The Emerald Triangle, has long been a center for marijuana growth and business. The area, which is made up of Northern California’s Humboldt, Mendocino and Trinity counties, has now taken a new step towards commercial marijuana cultivation. The first 2 commercial farms have been approved in Humboldt County, marking a change in the way things will be run in the region from now on. The county’s commercial medical marijuana program has created land regulations and a licensing system for all new as well as existing marijuana growing, processing and manufacturing companies in the Emerald Triangle.
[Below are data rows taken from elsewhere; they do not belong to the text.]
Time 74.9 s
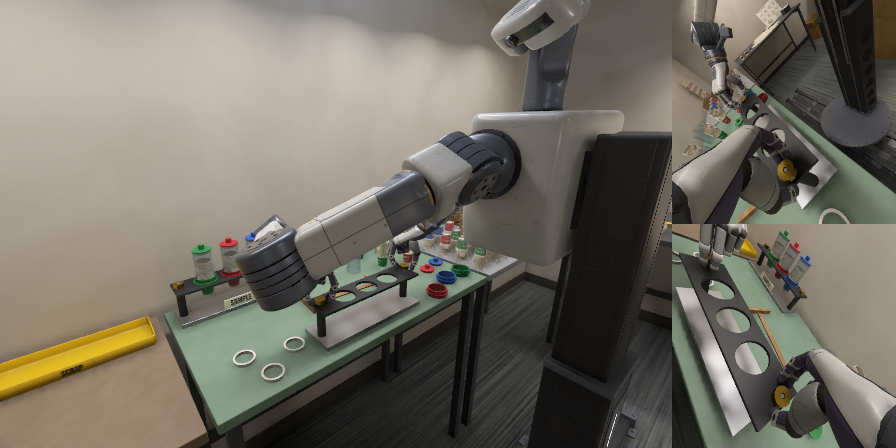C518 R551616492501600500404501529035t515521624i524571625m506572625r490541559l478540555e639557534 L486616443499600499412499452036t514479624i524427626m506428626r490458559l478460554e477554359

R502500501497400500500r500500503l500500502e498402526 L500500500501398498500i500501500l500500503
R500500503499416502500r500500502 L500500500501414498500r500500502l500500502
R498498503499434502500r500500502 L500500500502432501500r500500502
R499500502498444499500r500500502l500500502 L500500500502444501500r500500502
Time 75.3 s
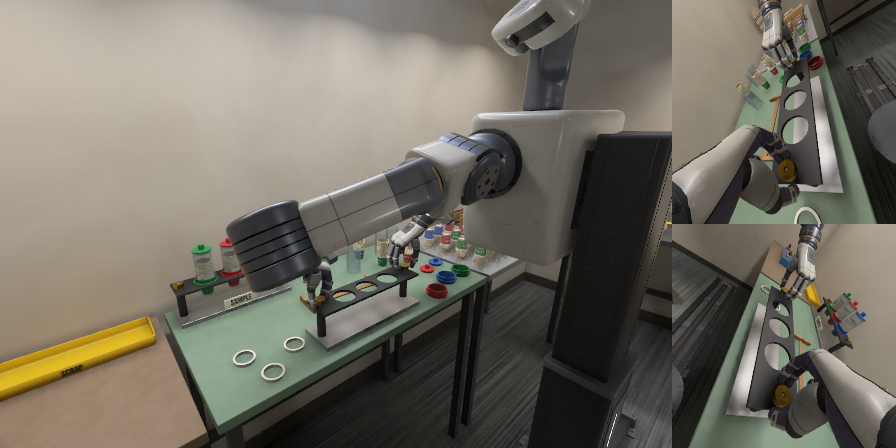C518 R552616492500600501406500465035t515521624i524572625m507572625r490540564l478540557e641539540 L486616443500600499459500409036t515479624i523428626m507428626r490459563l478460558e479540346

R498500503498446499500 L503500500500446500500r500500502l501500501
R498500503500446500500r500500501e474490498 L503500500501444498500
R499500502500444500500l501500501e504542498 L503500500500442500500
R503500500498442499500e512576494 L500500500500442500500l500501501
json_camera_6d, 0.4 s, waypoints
The county’s program complies with California’s Medical Marijuana Regulation and Safety Act, which is estimated to come into full force in 2018.
Expanding the Industry
The county has already received 100 applications and they expect to receive many more in the coming months. Cannabis related businesses will have until the end of the year to submit their applications at which point the submission cut off will take effect until the county completes an environmental review. The ultimate intention will be to expand the industry to even more areas. Right now, the county is only allowing new cultivation to happen on prime agricultural land. This was done in order to avoid having to a complete environmental review first.
The Farms that Brought Commercial Growing to the Emerald Triangle
The 2 farms that have been approved are quite different in size. One is a quarter acre mixed light farm in Carlotta. The other is a 7-acre outdoor farm in Honeydew, owned by a local restaurant owner, Alex Moore, who co-owns Honeydew Farms LLC with his wife, Miranda. The couple already have a farm that is just under an acre large, where they grow medical marijuana. Now they’re looking to expand their land by 6 more acres. Their goal is to rent the land to other farmers as well as open a processing facility and dispensaries across California. “We decided that it was time to come out as supporters of this industry,” says Alex Moore, stating, “I’m a businessman and entrepreneur and this is just a business opportunity that we’re going to take advantage of. I have no moral issues with cannabis. I think the world is a better place because of it.”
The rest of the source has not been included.